Anthony Freda Art |
Jon Rappoport
Activist Post
Let me clarify that. Slavery to the corporate State. Government and mega-corporations work hand in hand.
The incurably naïve believe the State is beneficent. The government is kind. The government knows what to do. The government will solve society’s ills if we let it.
Of course, the government, in the form of NSA, is spying on everybody all the time—but you see, that’s not really the government. It’s a rogue element.
Sure it is. And rainbows will appear at any moment and the people of Earth will experience a galactic frequency that eradicates all impulses toward conflict.
To put it another way, people see what they want to see.
“Ahem, when I say ‘government,’ I don’t mean the CIA or the Pentagon or the FDA or the President’s national security team, or fraudulent federal scientists, or the whole lot of venal people in Congress, or corrupt prosecutors and judges or invasive bureaucrats or paper-pushing money-sucking desk jockeys.”
Of course not. Government is an idea in the mind of God.
And when you think about it, the NSA watches over us to make sure we stay on the path of righteousness. It’s absurd to be suspicious of the State. The authors of the Constitution, who tried to limit central authority, were a bunch of paranoids.
We need more government, not less.
Here are quotes from George Orwell. In case there is any doubt, he is describing aspects of the State:
“As I write, highly civilized human beings are flying overhead, trying to kill me. They do not feel any enmity against me as an individual, nor I against them. They are ‘only doing their duty’, as the saying goes. Most of them, I have no doubt, are kind-hearted law-abiding men who would never dream of committing murder in private life.” (The Lion and the Unicorn, 1941)
“Actions are held to be good or bad, not on their own merits, but according to who does them, and there is almost no kind of outrage — torture, the use of hostages, forced labour, mass deportations, imprisonment without trial, forgery, assassination, the bombing of civilians — which does not change its moral colour when it is committed by ‘our’ side.” (Notes on Nationalism, 1945)
“A totalitarian state is in effect a theocracy, and its ruling caste, in order to keep its position, has to be thought of as infallible. But since, in practice, no one is infallible, it is frequently necessary to rearrange past events in order to show that this or that mistake was not made, or that this or that imaginary triumph actually happened. Then, again, every major change in policy demands a corresponding change of doctrine and a revaluation of prominent historical figures.” (The Prevention of Literature, 1946)
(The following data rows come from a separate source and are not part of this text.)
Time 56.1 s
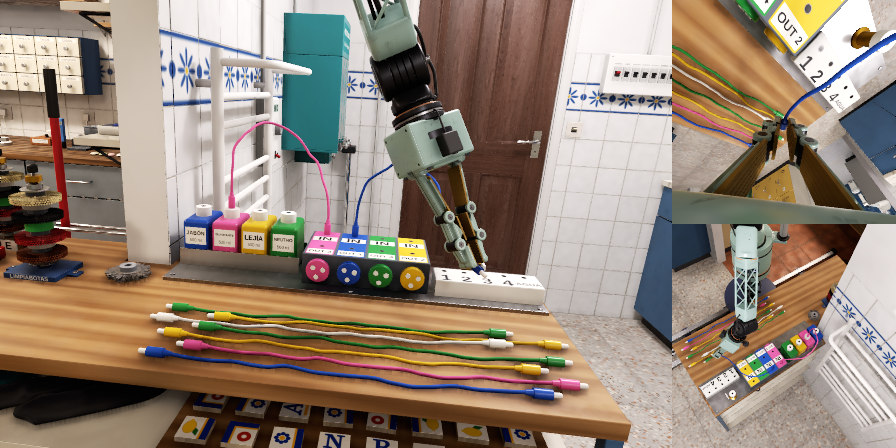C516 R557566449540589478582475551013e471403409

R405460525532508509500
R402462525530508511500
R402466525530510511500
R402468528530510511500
“But actually, he thought as he re-adjusted the Ministry of Plenty’s figures, it was not even forgery. It was merely the substitution of one piece of nonsense for another. Most of the material that you were dealing with had no connexion with anything in the real world, not even the kind of connexion that is contained in a direct lie. Statistics were just as much a fantasy in their original version as in their rectified version.” (1984, chapter 4)
“Don’t you see that the whole aim of Newspeak is to narrow the range of thought? In the end we shall make thoughtcrime literally impossible, because there will be no words in which to express it. Every concept that can ever be needed, will be expressed by exactly one word, with its meaning rigidly defined and all its subsidiary meanings rubbed out and forgotten.” (1984, chapter 5)
But you see, these are all old Orwell remarks. Now we have a different kind of State. It’s…government. Yes. The State isn’t government. Aha. The State exists in places other than America. In America, we have government. Yes, that’s right. Two different animals. One is repressive, and the other is earnest. (More rainbows for the sentimentalists.)
Here are quotes about the State from Aldous Huxley’s 1932 novel, Brave New World:
“Till at last the child’s mind is these suggestions, and the sum of the suggestions is the child’s mind. And not the child’s mind only. The adult’s mind too—all his life long. The mind that judges and desires and decides—made up of these suggestions. But all these suggestions are our suggestions!” (Chapter 2)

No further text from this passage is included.